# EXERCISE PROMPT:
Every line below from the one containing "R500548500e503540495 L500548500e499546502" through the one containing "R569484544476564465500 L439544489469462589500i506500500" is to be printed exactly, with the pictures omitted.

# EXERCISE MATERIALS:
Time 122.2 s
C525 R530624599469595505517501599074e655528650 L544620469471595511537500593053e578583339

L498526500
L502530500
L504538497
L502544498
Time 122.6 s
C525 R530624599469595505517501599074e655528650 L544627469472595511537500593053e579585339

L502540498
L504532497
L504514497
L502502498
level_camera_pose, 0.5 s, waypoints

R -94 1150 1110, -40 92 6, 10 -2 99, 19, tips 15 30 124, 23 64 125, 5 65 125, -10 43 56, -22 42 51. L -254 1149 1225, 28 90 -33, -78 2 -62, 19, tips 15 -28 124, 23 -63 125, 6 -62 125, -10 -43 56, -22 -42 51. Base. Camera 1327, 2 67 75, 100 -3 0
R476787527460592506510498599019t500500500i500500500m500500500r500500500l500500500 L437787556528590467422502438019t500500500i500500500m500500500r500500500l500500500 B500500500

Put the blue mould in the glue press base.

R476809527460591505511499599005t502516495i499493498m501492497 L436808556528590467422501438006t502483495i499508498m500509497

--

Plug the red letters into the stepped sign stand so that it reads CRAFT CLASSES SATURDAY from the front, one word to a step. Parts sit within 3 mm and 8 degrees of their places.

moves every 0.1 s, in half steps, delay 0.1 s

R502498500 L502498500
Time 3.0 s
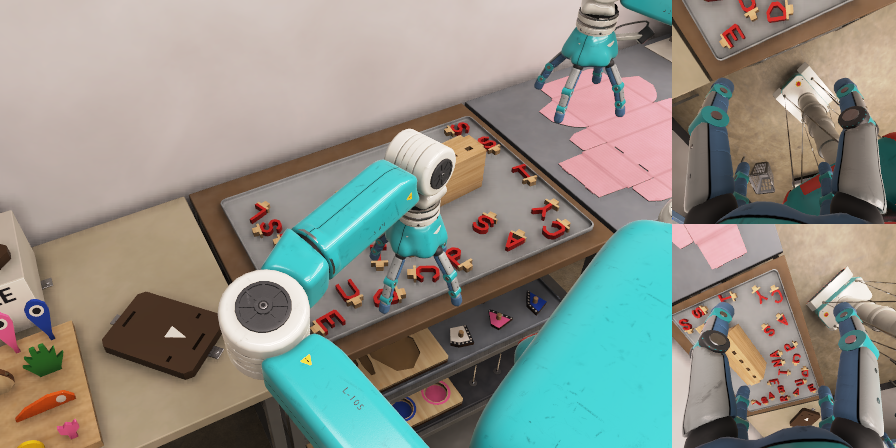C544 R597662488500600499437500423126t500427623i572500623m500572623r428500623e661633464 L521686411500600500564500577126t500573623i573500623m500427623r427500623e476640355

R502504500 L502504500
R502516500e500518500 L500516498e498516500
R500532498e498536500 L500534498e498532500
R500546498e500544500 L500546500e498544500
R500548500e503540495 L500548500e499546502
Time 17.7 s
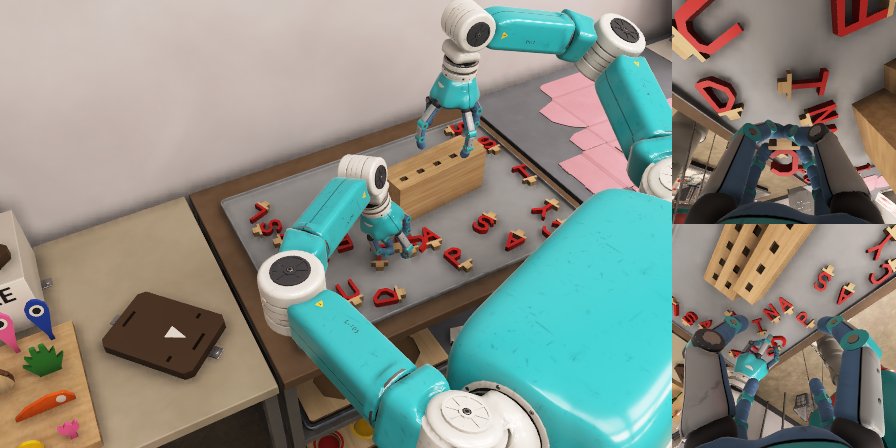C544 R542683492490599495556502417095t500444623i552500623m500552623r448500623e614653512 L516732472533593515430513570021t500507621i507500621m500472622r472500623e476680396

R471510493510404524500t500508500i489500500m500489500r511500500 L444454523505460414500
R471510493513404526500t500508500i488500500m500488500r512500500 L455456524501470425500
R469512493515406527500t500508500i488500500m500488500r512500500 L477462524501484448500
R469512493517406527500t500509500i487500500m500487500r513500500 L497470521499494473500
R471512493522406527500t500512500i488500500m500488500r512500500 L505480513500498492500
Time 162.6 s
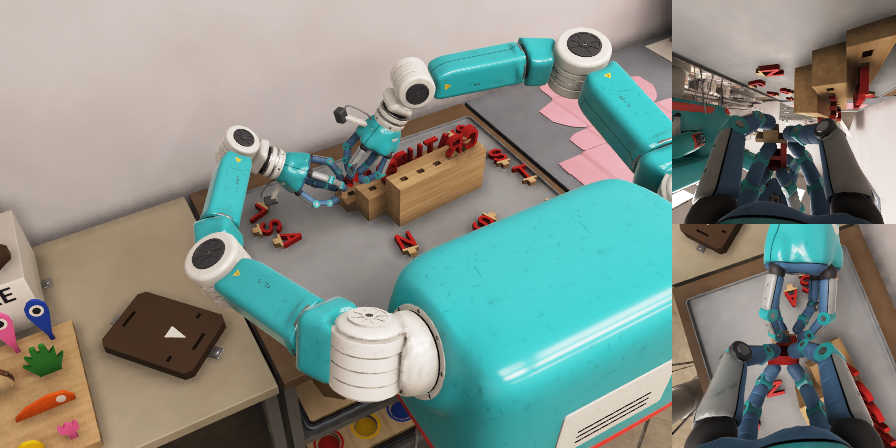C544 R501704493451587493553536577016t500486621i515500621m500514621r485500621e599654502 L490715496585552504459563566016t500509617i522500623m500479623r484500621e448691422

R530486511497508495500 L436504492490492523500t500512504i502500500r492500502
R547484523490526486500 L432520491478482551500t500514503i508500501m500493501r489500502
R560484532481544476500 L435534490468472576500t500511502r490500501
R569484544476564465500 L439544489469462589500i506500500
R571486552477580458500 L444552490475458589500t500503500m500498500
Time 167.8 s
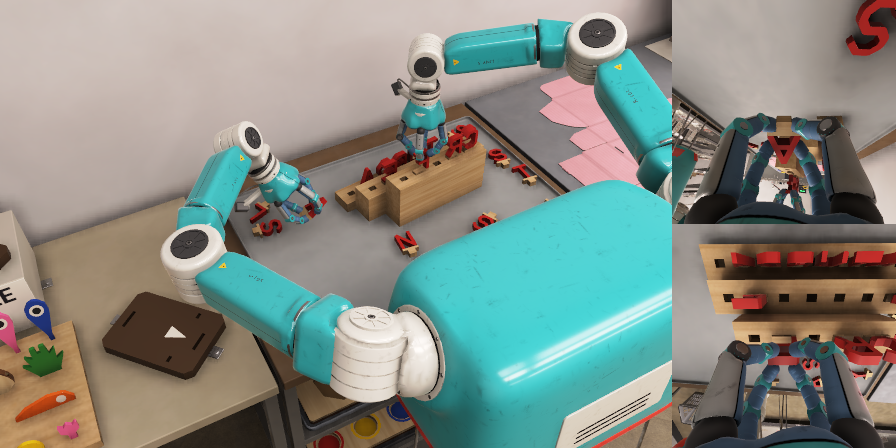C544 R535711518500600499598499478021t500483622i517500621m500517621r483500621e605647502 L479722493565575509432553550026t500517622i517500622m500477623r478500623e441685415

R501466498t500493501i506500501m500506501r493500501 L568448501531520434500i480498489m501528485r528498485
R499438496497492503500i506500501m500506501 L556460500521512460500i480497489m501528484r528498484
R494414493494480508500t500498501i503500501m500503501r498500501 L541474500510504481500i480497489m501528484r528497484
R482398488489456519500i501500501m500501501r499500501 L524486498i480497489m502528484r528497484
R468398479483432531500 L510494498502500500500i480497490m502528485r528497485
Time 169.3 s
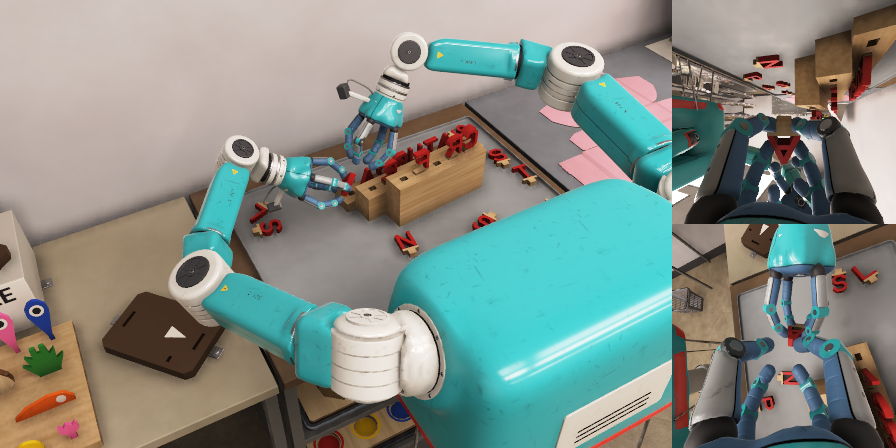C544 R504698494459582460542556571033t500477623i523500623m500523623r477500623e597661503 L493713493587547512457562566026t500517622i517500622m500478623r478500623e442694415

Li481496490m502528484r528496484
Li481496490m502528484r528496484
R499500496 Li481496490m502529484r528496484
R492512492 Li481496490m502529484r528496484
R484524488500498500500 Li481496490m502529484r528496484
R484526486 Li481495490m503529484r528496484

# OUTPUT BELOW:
R500548500e503540495 L500548500e499546502
Time 17.7 s
C544 R542683492490599495556502417095t500444623i552500623m500552623r448500623e614653512 L516732472533593515430513570021t500507621i507500621m500472622r472500623e476680396

R471510493510404524500t500508500i489500500m500489500r511500500 L444454523505460414500
R471510493513404526500t500508500i488500500m500488500r512500500 L455456524501470425500
R469512493515406527500t500508500i488500500m500488500r512500500 L477462524501484448500
R469512493517406527500t500509500i487500500m500487500r513500500 L497470521499494473500
R471512493522406527500t500512500i488500500m500488500r512500500 L505480513500498492500
Time 162.6 s
C544 R501704493451587493553536577016t500486621i515500621m500514621r485500621e599654502 L490715496585552504459563566016t500509617i522500623m500479623r484500621e448691422

R530486511497508495500 L436504492490492523500t500512504i502500500r492500502
R547484523490526486500 L432520491478482551500t500514503i508500501m500493501r489500502
R560484532481544476500 L435534490468472576500t500511502r490500501
R569484544476564465500 L439544489469462589500i506500500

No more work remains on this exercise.